Y cómo evitarlo. Cómo hacer para no evocar al volcán cuando está en nuestra historia misma y en nuestra idiosincrasia. Cuando hemos corrido de chicos por sus cicatrices –rofe, malpaís, picón– y hasta hemos osado roturarlas y cultivar en ellas, haciendo el milagro por el que deberíamos ser llamados magos ya sin complejos y para siempre.

Cómo hacer para no pensar en el volcán cuando todavía hay gente que guarda memoria de los que despertaron en el siglo pasado, gente que ha vivido la furia de varias erupciones con la resignación y la entereza, la entrega de este pueblo acostumbrado a lucharlo todo varias veces.

El domingo 20 de septiembre se paró el tiempo, al tiempo que se abría la tierra. No hubo casi lugar para maravillarse de la magnificencia del monstruo rugiente, que enseguida empezó a mostrar su cara natural: la de la destrucción y la devastación. La de la inclemencia. Y no fue como lo había soñado ni como lo soñó mi madre. El volcán de nuestras pesadillas, el que derretía los neumáticos en su fluir buscando camino hacia el mar, se me antoja ahora benévolo y naif.

Este otro ha destrozado la vida completa de cientos de familias, de miles de paisanos que se enfrentan a lo más doloroso que un ser humano puede afrontar. La aniquilación de aquello que conforma la identidad individual y, sobre todo, colectiva. La casa, la calle, el barrio, el pueblo entero engullido por la lava que no sabe de recuerdos ni respeta memorias.
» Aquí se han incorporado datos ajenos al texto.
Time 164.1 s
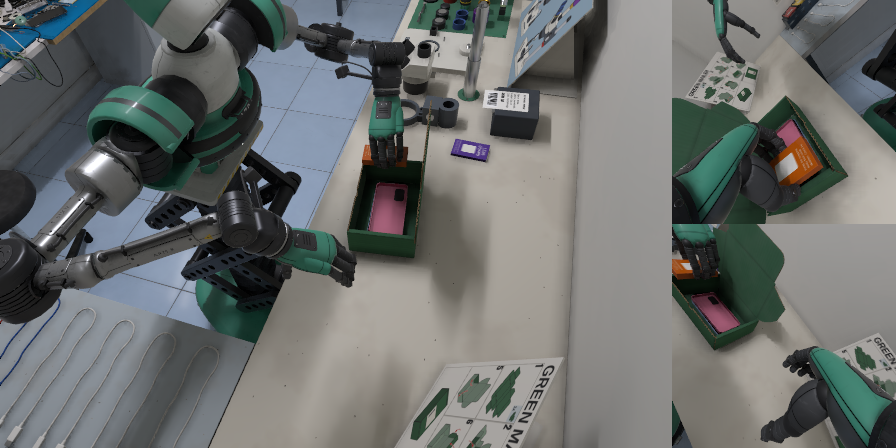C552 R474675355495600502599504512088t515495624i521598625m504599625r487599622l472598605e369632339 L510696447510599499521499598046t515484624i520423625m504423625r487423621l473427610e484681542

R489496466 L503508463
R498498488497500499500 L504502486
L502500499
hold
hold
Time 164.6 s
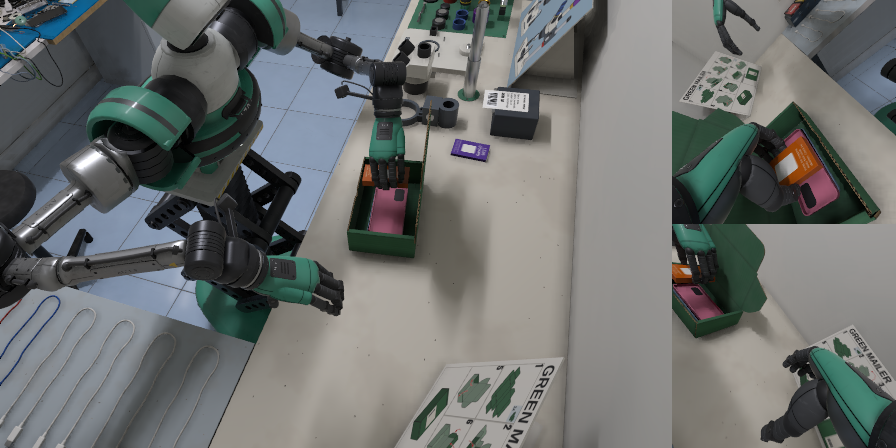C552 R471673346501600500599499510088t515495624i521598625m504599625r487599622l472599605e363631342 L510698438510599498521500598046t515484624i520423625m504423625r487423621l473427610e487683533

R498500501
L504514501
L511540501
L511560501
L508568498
He estado hablando estos días con amigos y conocidos que han sufrido de cerca la catástrofe. Y todos lamentan lo mismo: que ya no exista el lugar donde se hicieron gente. Que no quede ni rastro de aquello que pensaban que era suyo, porque podían nombrarlo. ¿Qué dirán ahora, cuando se les pregunte? ¿“Yo era de Todoque”? ¿“Yo fui de Las Manchas”?

Todo lo que rodea a esta desgracia es terrible, sin atenuantes.

Pero que el lugar donde aprendiste a ser se haya borrado del mapa, se me antoja de una crueldad sin límites.